Cinquante et un ans plus tard, les anciens
apprentis SNCF de la promotion 1959-1962 sont revenus à Tergnier ce mercredi 8 septembre. Ils se sont revus et la magie dont parlait Yves Buteau dans notre précédent billet consacré au sujet, a opéré. "C’est
incroyable ; le groupe s’est immédiatement reformé!" s’exclame t-il. Ou plutôt les groupes car à la lumière de ses explications, on comprend mieux comment les
individus ont pû en leur temps s’épanouir individuellement dans un ensemble dont tous retiennent " l’esprit de corps ".
Yves Buteau parle de " petits groupes au sein desquels chacun va et viens aux petits groupes voisins comme un électron libre." Les anciens apprentis manifestement, ne confondent pas l’unité et l’uniformité.

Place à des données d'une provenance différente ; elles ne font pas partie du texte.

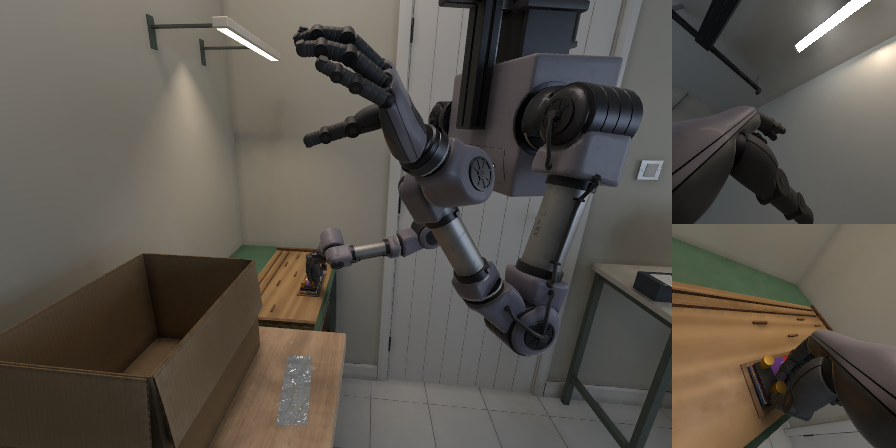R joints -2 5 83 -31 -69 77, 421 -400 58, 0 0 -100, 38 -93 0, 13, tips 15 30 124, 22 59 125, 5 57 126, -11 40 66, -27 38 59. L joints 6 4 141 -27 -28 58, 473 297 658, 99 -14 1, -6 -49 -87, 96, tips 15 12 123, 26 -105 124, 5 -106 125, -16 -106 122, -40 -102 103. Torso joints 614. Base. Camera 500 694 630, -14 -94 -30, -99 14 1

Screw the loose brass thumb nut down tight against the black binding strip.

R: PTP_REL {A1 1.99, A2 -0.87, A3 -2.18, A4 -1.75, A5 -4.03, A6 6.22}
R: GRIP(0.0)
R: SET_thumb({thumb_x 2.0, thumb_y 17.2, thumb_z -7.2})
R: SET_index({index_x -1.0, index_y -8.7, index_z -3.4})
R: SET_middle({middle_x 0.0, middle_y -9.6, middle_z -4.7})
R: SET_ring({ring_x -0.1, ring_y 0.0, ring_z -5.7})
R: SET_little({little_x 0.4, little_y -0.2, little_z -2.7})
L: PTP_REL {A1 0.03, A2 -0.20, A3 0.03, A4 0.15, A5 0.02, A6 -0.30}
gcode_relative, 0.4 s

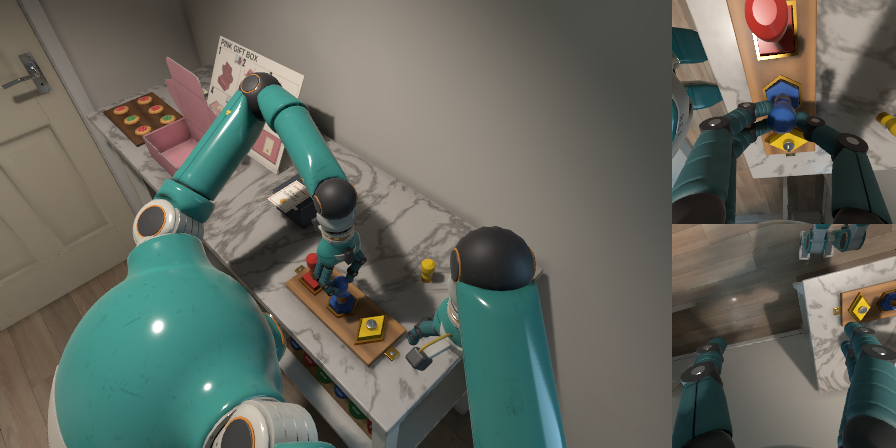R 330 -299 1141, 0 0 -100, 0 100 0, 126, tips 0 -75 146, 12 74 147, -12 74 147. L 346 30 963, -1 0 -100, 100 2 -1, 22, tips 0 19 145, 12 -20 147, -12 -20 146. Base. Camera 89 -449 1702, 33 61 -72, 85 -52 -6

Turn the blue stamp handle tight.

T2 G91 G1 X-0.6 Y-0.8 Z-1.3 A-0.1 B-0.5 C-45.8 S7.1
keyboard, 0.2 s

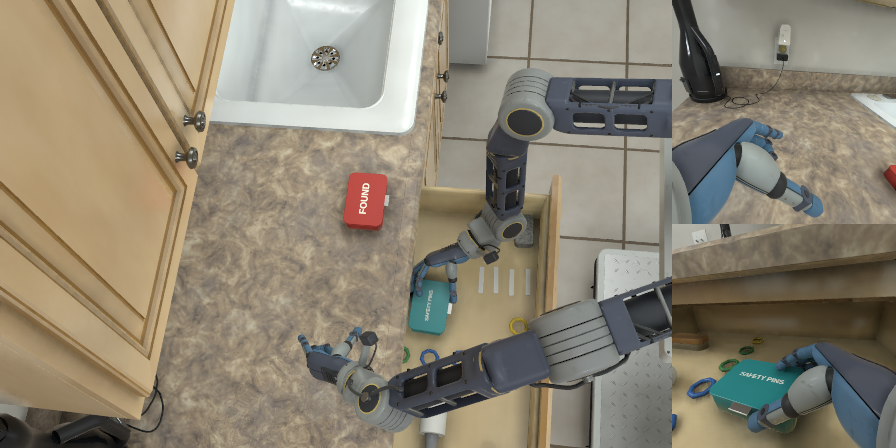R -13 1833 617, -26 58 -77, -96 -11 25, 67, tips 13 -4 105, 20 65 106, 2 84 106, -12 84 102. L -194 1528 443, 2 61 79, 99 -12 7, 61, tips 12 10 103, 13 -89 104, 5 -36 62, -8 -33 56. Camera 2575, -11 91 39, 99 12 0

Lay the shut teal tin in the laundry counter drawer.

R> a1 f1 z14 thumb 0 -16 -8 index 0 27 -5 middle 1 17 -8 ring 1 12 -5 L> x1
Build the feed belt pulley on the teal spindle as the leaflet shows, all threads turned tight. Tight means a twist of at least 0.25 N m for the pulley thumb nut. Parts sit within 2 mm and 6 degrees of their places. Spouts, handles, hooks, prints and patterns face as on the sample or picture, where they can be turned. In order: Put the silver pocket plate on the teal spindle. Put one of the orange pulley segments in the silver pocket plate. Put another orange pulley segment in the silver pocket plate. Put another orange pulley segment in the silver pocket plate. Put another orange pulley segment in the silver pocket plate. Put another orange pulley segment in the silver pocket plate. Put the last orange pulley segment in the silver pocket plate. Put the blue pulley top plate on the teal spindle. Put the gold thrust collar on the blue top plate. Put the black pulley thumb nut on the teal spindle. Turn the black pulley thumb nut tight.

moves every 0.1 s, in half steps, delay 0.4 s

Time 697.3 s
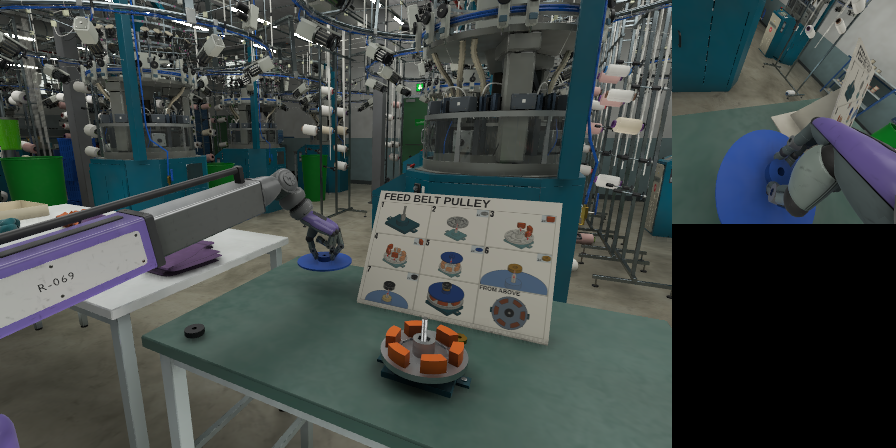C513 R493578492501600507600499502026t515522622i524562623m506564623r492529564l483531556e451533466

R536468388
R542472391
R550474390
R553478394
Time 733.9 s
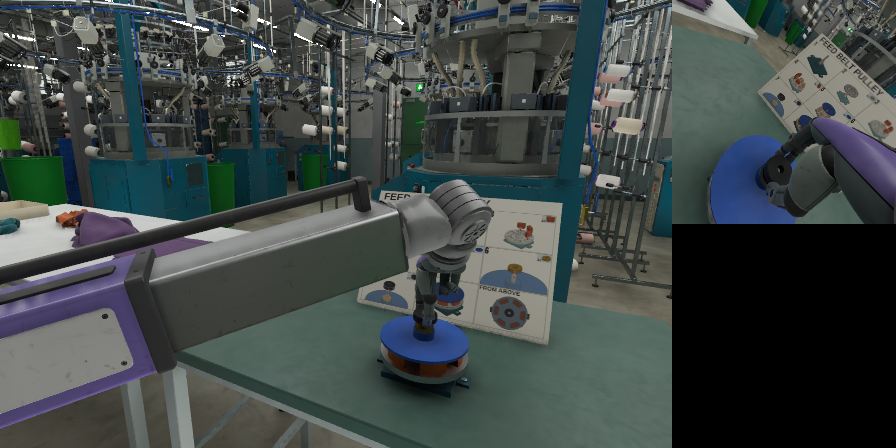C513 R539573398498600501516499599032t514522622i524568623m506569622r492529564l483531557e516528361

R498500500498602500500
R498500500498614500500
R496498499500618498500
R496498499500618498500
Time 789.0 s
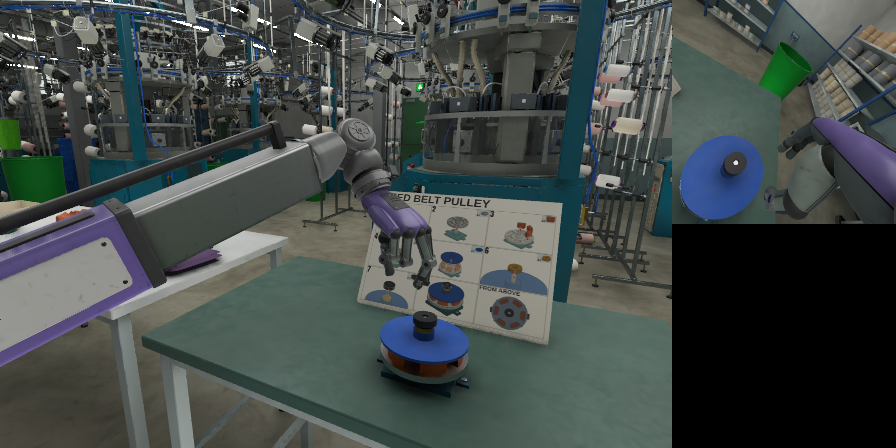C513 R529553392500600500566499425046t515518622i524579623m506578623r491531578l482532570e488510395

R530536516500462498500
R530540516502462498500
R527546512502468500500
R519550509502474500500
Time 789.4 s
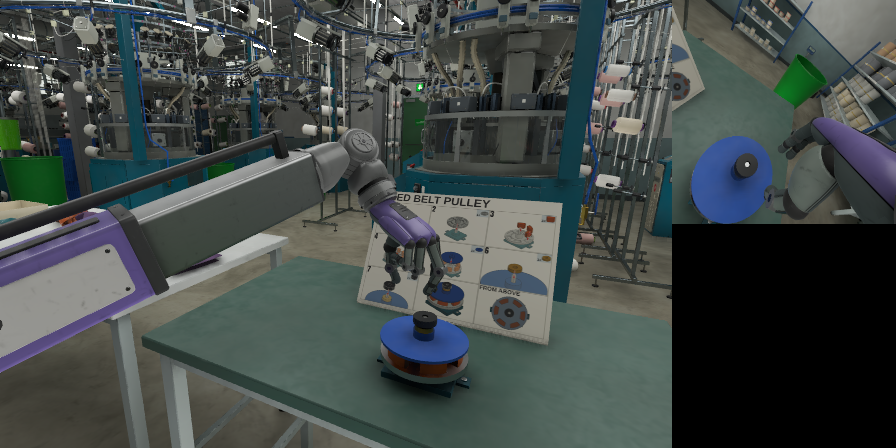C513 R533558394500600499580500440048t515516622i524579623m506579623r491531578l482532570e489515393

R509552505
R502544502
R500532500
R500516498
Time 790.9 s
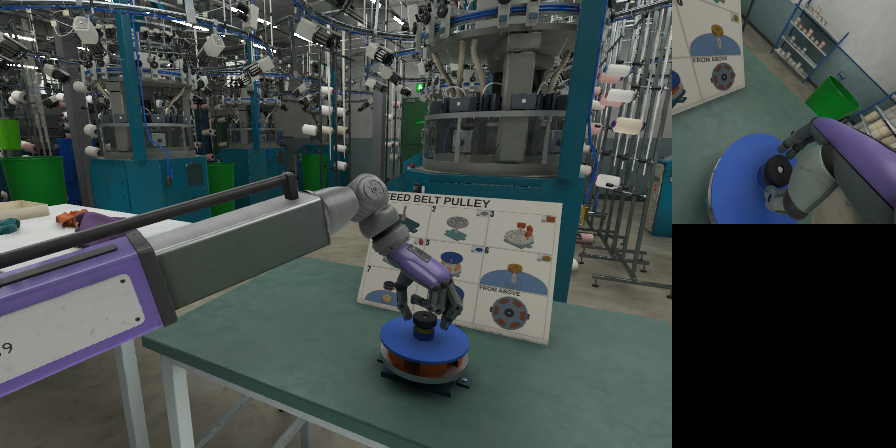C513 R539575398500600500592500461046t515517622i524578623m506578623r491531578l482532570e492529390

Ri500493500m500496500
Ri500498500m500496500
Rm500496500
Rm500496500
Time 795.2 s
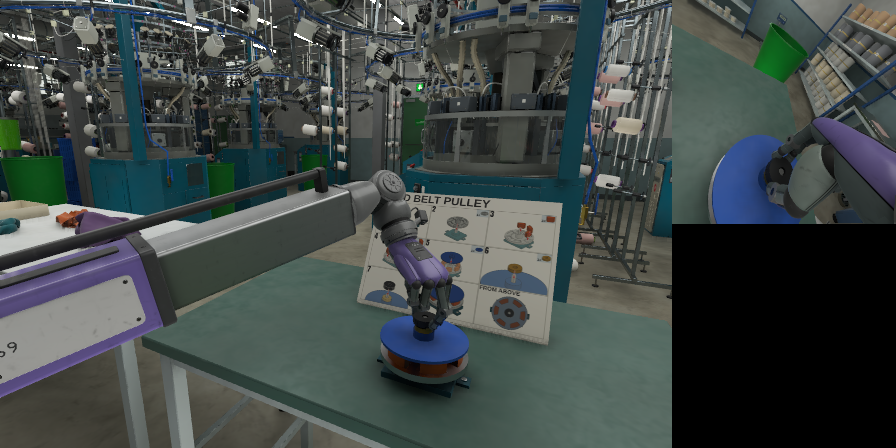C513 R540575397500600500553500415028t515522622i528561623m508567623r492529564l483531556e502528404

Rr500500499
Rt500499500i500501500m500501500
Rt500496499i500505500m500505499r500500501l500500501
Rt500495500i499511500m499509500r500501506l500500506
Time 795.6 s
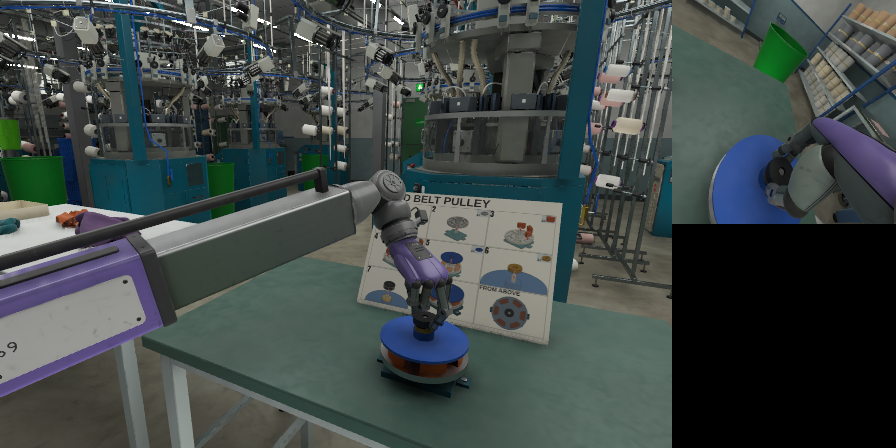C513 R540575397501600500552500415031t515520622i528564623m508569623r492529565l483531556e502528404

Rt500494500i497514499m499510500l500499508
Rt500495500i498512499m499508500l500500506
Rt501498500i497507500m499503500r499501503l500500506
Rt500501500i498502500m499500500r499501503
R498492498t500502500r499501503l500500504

D’uniformité au demeurant, il ne pouvait pas en être question ce jour-là au regard de la diversité des parcours de chacun depuis leur séparation voici un demi siècle.
L’un est maire de Belleu, près de Soissons ; l’autre est premier adjoint au maire de Tergnier. Un autre encore a fait carrière dans la police tandis que son voisin, chef d’entreprise, se concentre actuellement sur la transmission de son affaire à son fils…
Tous, par delà leurs spécificités, revendiquent en revanche l’empreinte profonde de leurs années d’apprentissage. Il fallait bien qu’il en soit ainsi pour qu’une simple invitation à se retrouver les persuade du bien fondé d’un déplacement parfois long, depuis les départements voisins de l’Oise, de la Somme ou du Nord mais également depuis la région parisienne et le Toulousain. "L’un de nous devait venir de Charente mais il s’est blessé hier en cueillant des pruneaux" déplore Yves Buteau. Qu’à cela ne tienne : des dix-neuf apprentis de la promo qu’ils avaient pu contacter sur les vingt-sept survivants, seize ont répondu à l’appel.
Détail révélateur de l’état d’esprit qui continue de les animer après toutes ces années : ce n’est pas seulement aux anciens apprentis de la promo 59-62 que Rémi Percheval, l’initiateur du rendez-vous, rendit hommage, mais à tous ceux et toutes celles qui, à des degrés divers, contribuèrent à forger cette promotion : des apprentis à "Pépère", le chef de centre, en passant par chacun des formateurs, individuellement nommé.
Des souvenirs, les uns et les autres en ont ravivé à foison au cours de cette journée.
Souvenirs teintés d’amertume lorsque, constatant l’état d’abandon du site de leur centre d’apprentissage, les anciens de la promo ne trouvèrent pas de toile de fond plus évocatrice de leurs jeunes années que l’ancien foyer des mécaniciens pour tirer une photo de groupe.
Souvenirs joyeux aussi lorsque, retrouvant le complexe sportif de la cité, tous se soumirent au rituel du mouvement talons-pointes auquel les tenait voici cinquante ans leur prof de sport Henri Roussel – celui-là même qui "n’a jamais laissé décrocher" Yves Buteau.
Souvenirs empreints d’une note de fierté enfin lorsque, dénouant l’emballage de chiffon dans lequel il les conserve soigneusement huilées, le dénommé Varlet dévoila l’ensemble de ses pièces d’ajustage réalisées en trois ans avec la solennité du compagnon présentant son chef d’œuvre.
"Tolérance H7!" s’exclame Yves Buteau .
H7 : comprenez 33 centièmes de millimètre de marge d’erreur, en plus ou en moins. Un véritable tour de force lorsque l’on sait que ces pièces ont été intégralement réalisées à la main à partir de pièces métalliques brutes et parfois même rouillées.
"Seuls les trous d’évacuation ont été réalisés à la perceuse" précise Yves Buteau avec dans la voix, une pointe d’émotion que l’on ne sait attribuer à de la fierté ou à de l’humilité. A un registre comparable en tout cas, à celui de Jean-Pierre Bayard lorsqu’il affirme dans L’esprit du compagnonnage que le " geste désordonné, fait sans profonde intention, est inefficace ; le geste du compagnon est celui de la rigueur, de la sobriété, un geste pur, conscient de sa force et de sa maîtrise. "
En vedette de ces retrouvailles: l'ensemble des pièces d'ajustage réalisées durant trois ans par l'un des anciens apprentis présents; tolérance H7!